Urbancrawling

Some hexes in both Thar and Vestitas are occupied by cities. These cities have far too much going on in them to be portrayed as a single encounter, but dungeon crawl mechanics rarely work for them. Even Chaos Landing in Vestitas is a dungeon attached to Brandt’s Landing, not the entirety of the content in Brandt’s Landing. Urbancrawls are how you find out about and subsequently solve whatever troubles a city is facing within its walls. We’re giving the D&D 5e version used for the Thar cities of Thentia, Hulburg, and so on, but the Dark Heresy 2 rules are very similar.

A city is divided into multiple neighborhoods. The characters can visit these neighborhoods anytime they want, at-will. Unlike in a hexcrawl or a dungeoncrawl, there is no process for traveling from one to another and there are no random encounters along the way. No appreciable amount of time passes while moving from one neighborhood to another. What does take an appreciable amount of time is looking for trouble.

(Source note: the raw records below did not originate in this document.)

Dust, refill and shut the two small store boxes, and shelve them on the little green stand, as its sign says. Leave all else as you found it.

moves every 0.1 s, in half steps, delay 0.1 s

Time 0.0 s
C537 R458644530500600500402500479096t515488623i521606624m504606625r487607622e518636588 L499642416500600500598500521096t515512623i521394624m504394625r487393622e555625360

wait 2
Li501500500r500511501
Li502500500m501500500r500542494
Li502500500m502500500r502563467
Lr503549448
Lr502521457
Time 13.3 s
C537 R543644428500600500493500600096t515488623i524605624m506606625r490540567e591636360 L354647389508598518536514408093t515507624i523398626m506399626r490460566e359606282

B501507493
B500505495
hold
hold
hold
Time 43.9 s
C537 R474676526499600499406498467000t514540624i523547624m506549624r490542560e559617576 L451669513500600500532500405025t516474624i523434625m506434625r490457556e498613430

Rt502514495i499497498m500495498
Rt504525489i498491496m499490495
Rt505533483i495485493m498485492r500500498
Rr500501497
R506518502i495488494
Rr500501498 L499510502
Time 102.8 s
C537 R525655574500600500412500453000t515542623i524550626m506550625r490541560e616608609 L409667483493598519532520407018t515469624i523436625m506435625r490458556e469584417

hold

Each neighborhood has at least one encounter in it, and each encounter has a DC for how hard it is to find. When characters go trawling for rumors or investigating problems nearby, they roll Investigation. The Investigation check is compared against the DC of the encounter with the lowest discovery DC in that neighborhood. If the characters’ Investigation check hits that encounter, they’ve found the hook, which will usually be some suspicious activity going on in more or less plain view (though not necessarily in an obvious way). If there are multiple encounters with the same DC, the GM can pick which one gets spotted. If the characters beat the DC by at least 5 points, they get another encounter, so long as they meet that encounter’s DC. For example, say a neighborhood has two encounters, both with a DC 15 Investigation check. The party rolls a 20 for their Investigation, so they discover the hook for both encounters. On the other hand, if the neighborhood has two encounters, one at DC 15 and the other at DC 25, they only get the DC 15 encounter’s hook. They’ve rolled an extra five points, so they get a second encounter, but their roll isn’t high enough to reach any of the encounters. Additionally, if there are simply no encounters left to discover, players do not get any extra encounters for beating the DC by a wide margin. If characters are searching for a specific encounter located in that neighborhood, or if they’re looking for a specific antagonist (for example, a thieves’ guild that they know is operating in the town), they get advantage on their Investigation check for knowing what to look for.

All encounters have a discovery DC, but for some it is extremely high, even impossibly high. A sufficiently paranoid villain can place themselves completely out of reach of investigation using layers of secrecy, having lieutenants carry out their nefarious schemes without ever directly participating. In this case, it’s more likely that players will find the encounter by interacting with those more easily discovered lieutenants’ encounters than by directly hitting a DC 35 Investigation check. It’s perfectly fine for players to go directly to an encounter without rolling if they’ve learned through organic play of the encounter’s existence and location. In fact, it’s preferable that, once they get a lead through Investigation checks, they generally don’t have to roll Investigation again for a long time, instead following the information from one encounter to another naturally.

Other encounters might have extremely low discovery DCs. If a part of town has been effectively taken over by a mercenary company who levies protection fees on the locals and kills the town guard if they ever set foot within the quarter, you really don’t need to be super perceptive to figure it out. It’s perfectly fine to have encounters whose discovery DC is 5 or even 0.

Related encounters, like a thieves’ guild or a vampire coven, are called a sub-plot. Sub-plots help keep things organized and makes it quick and easy to figure out which encounters are related to one another. Sub-plots may also react to player activity directed at them, for example, encounters within a sub-plot might be more guarded or have additional reinforcements if the characters have shut down a certain number of other encounters in that sub-plot. Sub-plot villains might start sending assassins or otherwise retaliating against characters while they’re in the city if the characters solve enough encounters. On the other hand, defeating one or a small handful of encounters who contain the organization’s leadership might cause the remaining encounters to flee or cease activity.

A single encounter can be in two sub-plots at once. For example, the lair of a vampire whose infiltrated the thieves’ guild could be in both the vampire coven and thieves guild sub-plots simultaneously.